Updated: November 9, 2015 12:00:50 am
If time had stopped in Bihar Sunday morning, Narendra Modi would have ruled the state, by proxy.
And though the arrow of time is known to be insistently persistent, our television psephologists and studio pundits put up a spirited fight to award the election to the BJP. But battles against the laws of physics are fought on a slippery slope, and rollbacks are inevitable.
At 8.15 am, BJP president Amit Shah was proclaimed a strategic genius. Two hours later, he had to be cast on the dust-heap of history as a peddler of divisive claptrap. And NDTV had to return in ignominy to reality from the brink of declaring a 140-seat margin for the NDA, muttering about being diddled by bad data.
WATCH VIDEO: Bihar Election Results: Editors’ Take
This election exposed the risks of regarding psephology an an exact science, of exclusively playing the numbers game rather than putting feet on the street and, most particularly, the risk run by TV pundits in a hurry to trend on Twitter.
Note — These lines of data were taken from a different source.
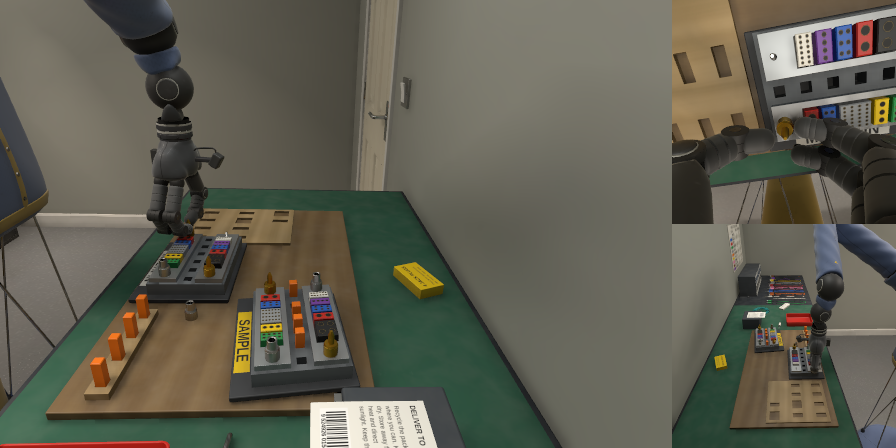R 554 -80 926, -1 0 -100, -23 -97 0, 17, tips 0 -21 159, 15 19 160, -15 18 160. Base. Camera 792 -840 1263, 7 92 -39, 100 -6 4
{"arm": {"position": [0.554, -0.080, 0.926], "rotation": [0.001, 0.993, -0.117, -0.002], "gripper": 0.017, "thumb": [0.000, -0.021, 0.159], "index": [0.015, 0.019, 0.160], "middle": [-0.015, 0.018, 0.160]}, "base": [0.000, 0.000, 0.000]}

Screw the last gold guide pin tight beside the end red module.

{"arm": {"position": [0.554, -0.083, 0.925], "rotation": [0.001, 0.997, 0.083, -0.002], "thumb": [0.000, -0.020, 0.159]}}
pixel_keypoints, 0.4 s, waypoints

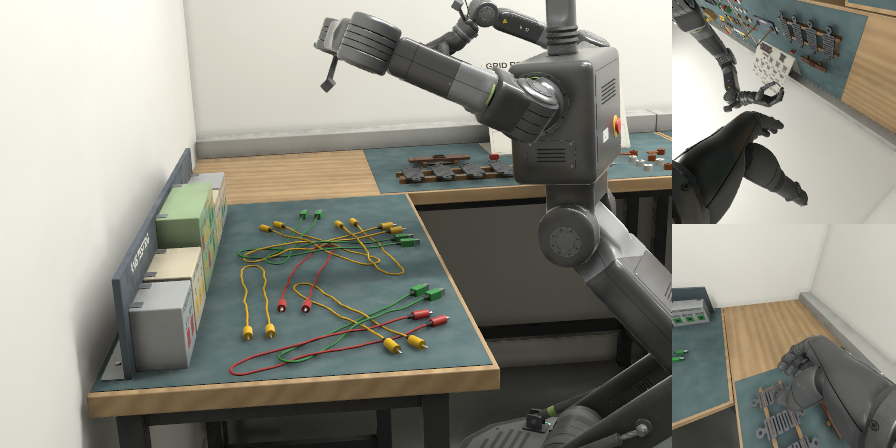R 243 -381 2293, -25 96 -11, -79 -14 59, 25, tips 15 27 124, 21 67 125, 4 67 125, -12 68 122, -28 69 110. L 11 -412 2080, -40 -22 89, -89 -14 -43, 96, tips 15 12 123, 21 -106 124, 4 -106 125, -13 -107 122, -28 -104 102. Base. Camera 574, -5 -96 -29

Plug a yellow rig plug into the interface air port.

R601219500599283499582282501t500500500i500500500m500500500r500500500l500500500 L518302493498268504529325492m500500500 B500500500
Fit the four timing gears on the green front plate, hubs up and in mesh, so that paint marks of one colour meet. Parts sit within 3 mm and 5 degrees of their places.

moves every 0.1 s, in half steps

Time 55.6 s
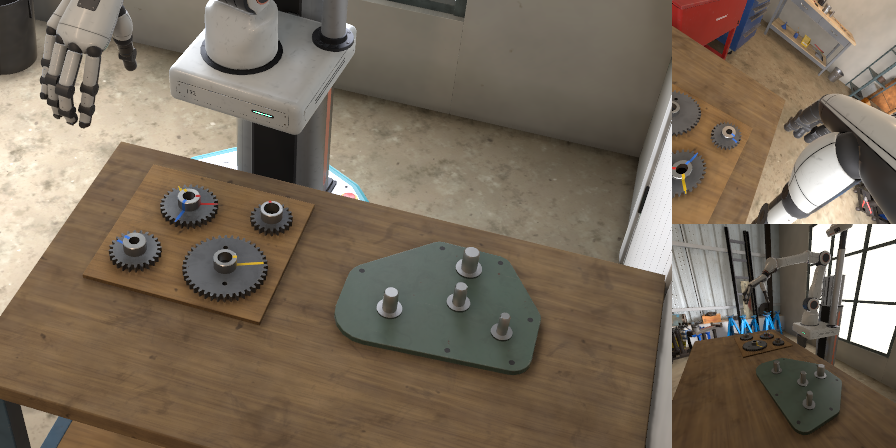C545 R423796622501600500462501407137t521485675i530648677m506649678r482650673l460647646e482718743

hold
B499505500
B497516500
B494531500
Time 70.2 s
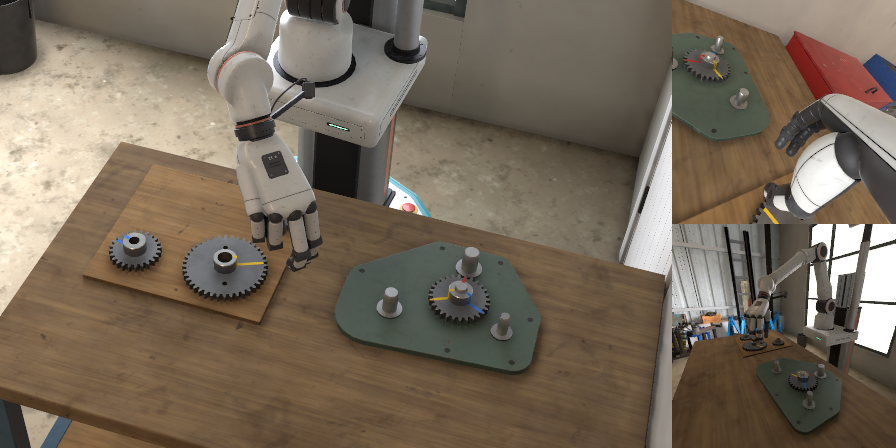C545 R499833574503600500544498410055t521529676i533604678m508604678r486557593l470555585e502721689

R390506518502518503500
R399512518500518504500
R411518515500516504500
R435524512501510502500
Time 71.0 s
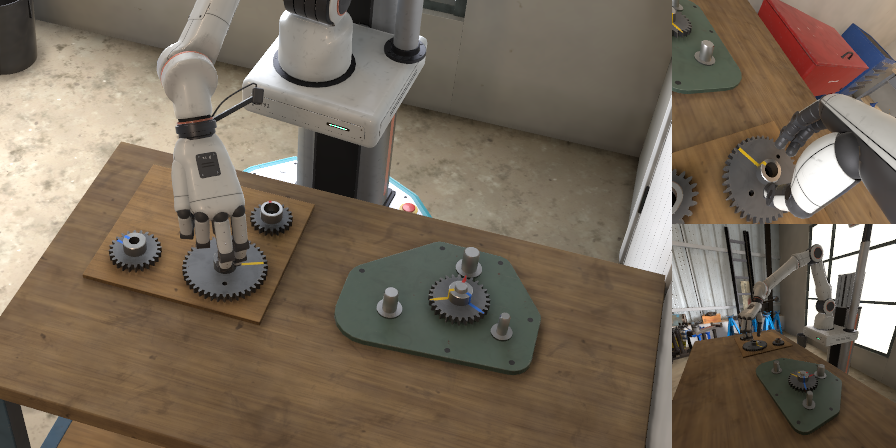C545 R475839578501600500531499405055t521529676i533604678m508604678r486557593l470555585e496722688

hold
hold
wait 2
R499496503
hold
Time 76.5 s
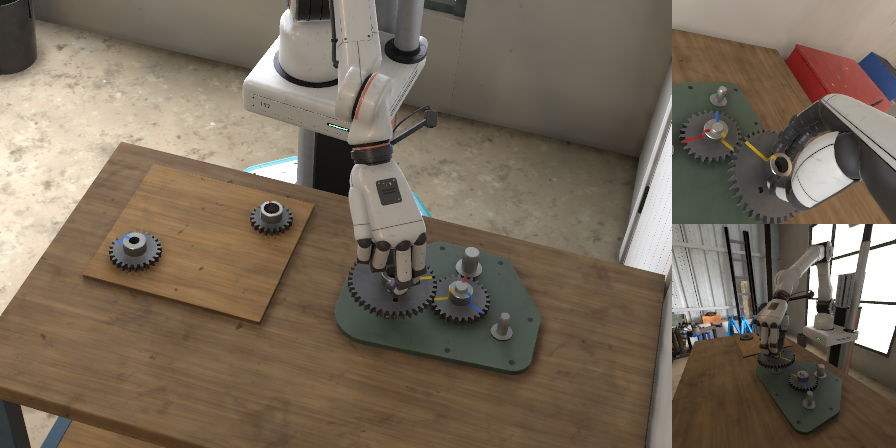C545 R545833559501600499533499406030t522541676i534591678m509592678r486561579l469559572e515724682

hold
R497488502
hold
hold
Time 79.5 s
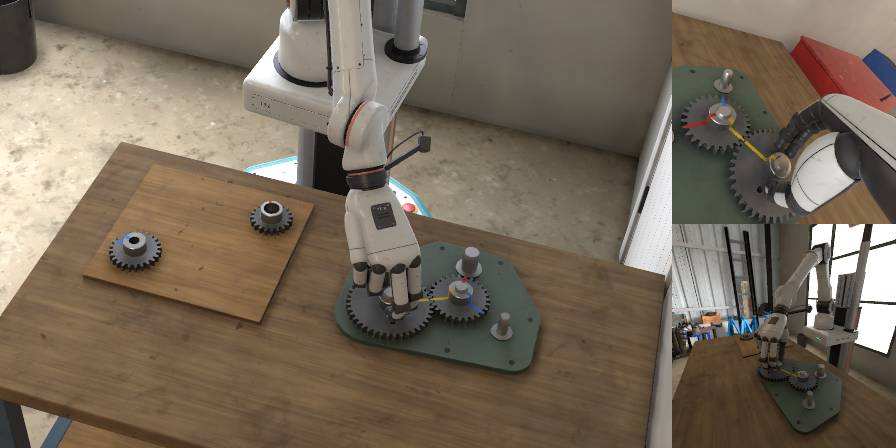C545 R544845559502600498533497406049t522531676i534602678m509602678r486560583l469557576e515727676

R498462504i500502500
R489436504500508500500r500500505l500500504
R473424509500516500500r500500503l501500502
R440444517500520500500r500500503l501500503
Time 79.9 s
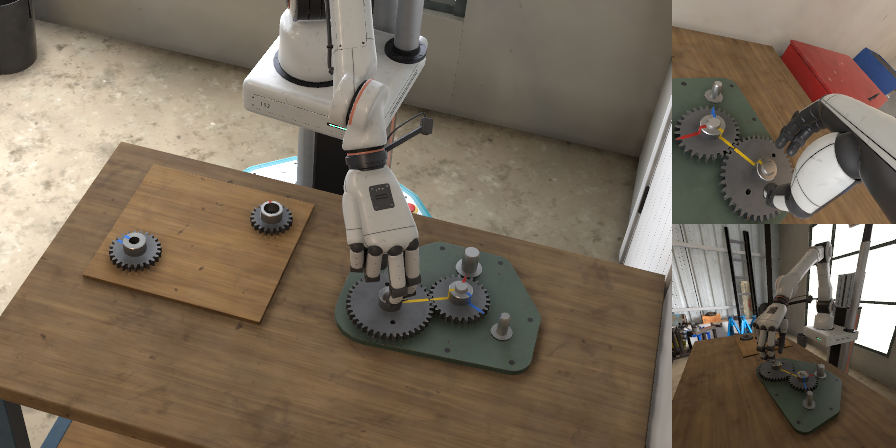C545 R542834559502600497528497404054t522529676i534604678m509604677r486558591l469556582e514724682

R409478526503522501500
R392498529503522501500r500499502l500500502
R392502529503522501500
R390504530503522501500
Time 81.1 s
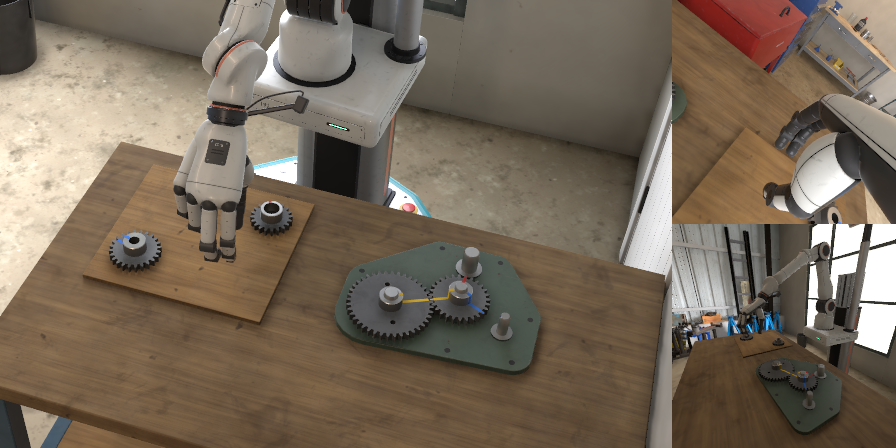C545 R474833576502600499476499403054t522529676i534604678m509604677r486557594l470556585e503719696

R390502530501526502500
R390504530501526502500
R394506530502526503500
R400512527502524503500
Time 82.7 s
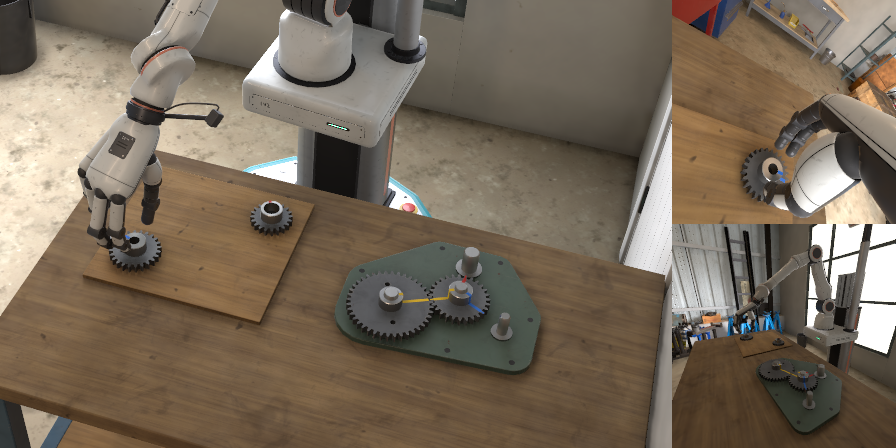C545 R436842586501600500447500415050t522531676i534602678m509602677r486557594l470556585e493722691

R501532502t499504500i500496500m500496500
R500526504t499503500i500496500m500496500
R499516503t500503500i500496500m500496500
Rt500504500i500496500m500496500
Especially before 8.30 am, when the leads reflected only postal ballots.
They could, at least, have sniffed the air as a matter of caution when BJP spokesman Sambit Patra called for humility and abjured arrogance and aggression. His most memorable quote about the BJP sweep in the 2014 general election had been: “Our lion is roaring everywhere!” When the same man urged calm, his party and its advocates on TV should have reached for their life preservers.
But in Patna, the BJP was already celebrating, distributing sweets to all and sundry outside the party office — hours later, even Lalu Prasad mentioned this while taking a swipe at the BJP euphoria over the early trends.
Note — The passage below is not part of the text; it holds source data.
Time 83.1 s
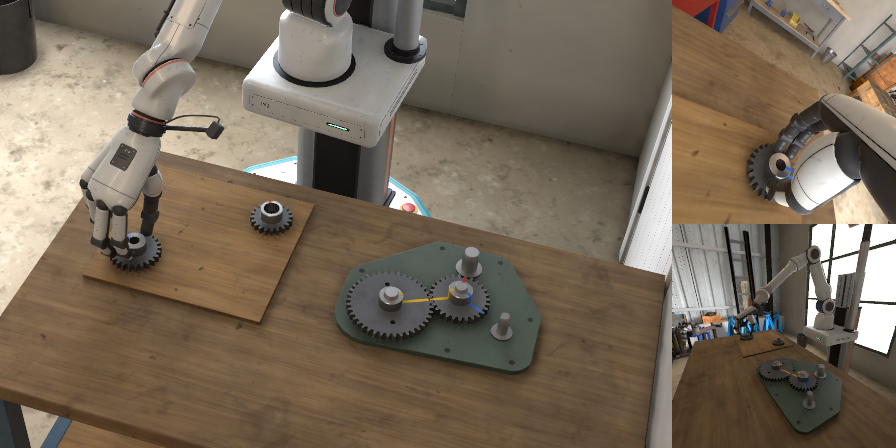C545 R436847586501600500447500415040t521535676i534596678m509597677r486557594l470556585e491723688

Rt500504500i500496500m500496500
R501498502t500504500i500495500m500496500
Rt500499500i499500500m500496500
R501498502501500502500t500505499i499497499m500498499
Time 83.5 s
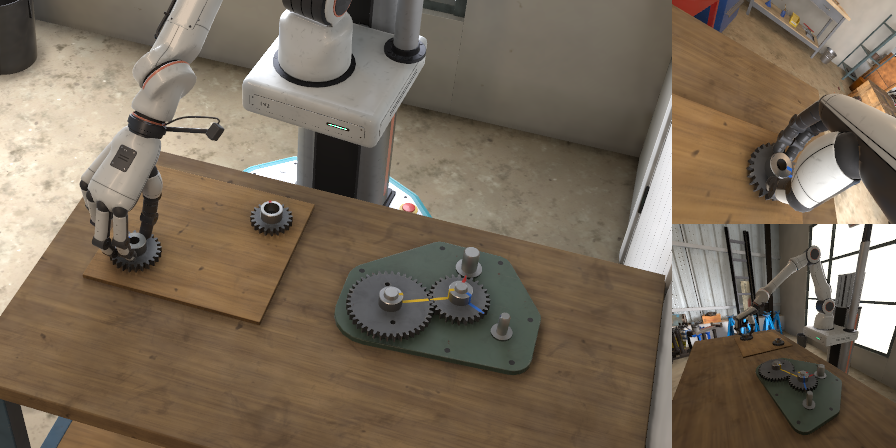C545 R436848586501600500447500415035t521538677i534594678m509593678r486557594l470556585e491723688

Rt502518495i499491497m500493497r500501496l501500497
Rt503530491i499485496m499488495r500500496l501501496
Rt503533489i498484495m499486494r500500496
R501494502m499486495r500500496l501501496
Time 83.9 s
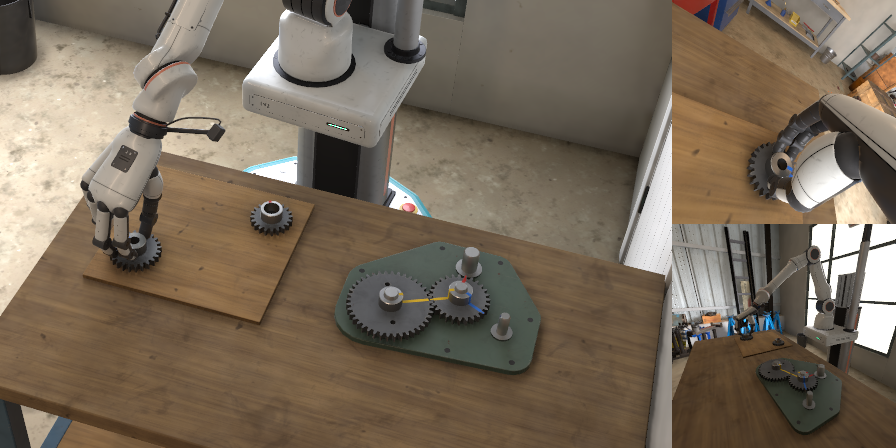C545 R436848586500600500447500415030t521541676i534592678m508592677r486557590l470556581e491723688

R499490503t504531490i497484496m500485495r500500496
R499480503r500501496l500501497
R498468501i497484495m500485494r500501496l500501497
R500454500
In Delhi’s television studios, the battle for Bihar turned into a media contest between Times Now’s Arnab Goswami and Bhupendra Chaubey of CNN-IBN. As Patra left his studio, Goswami asked him to “demand accountability from those TV channels who fudge data and distort facts.
Indeed, all channels, across languages, disagreed on the numbers right through the period of counting, but Goswami’s target was clearly CNN-IBN, which had promised to deliver the statistics faster than the competition. Acknowledging the complexity of the poll, he said, “This is the worst day to do guesswork.” He declared his channel would use only bulletproof data from the EC and all other channels were using untrustworthy data.
Which wasn’t quite the case: CNN-IBN relied on inputs from the ground sent in by 243 reporters, mostly from the ETV network, who sourced the numbers from counting centres before the EC released them. And the channel was reliably and credibly ahead in the game, calling the election in favour of the Mahagathbandhan at 10.03 am, when the experts in Goswami’s studio were marvelling at being fairly bamboozled, and NDTV was declaring that they had never seen a poll like this.
Rather, we have never seen alacrity quite like this: an election being called before breakfast on the slender strength of less than 20 trends out of 243 constituencies — less than 10 per cent of seats, and in 15 per cent of the minimum time it took for a credible call. Surprisingly, this was driven by the urgency of anchors and talking heads who are believed to be independent.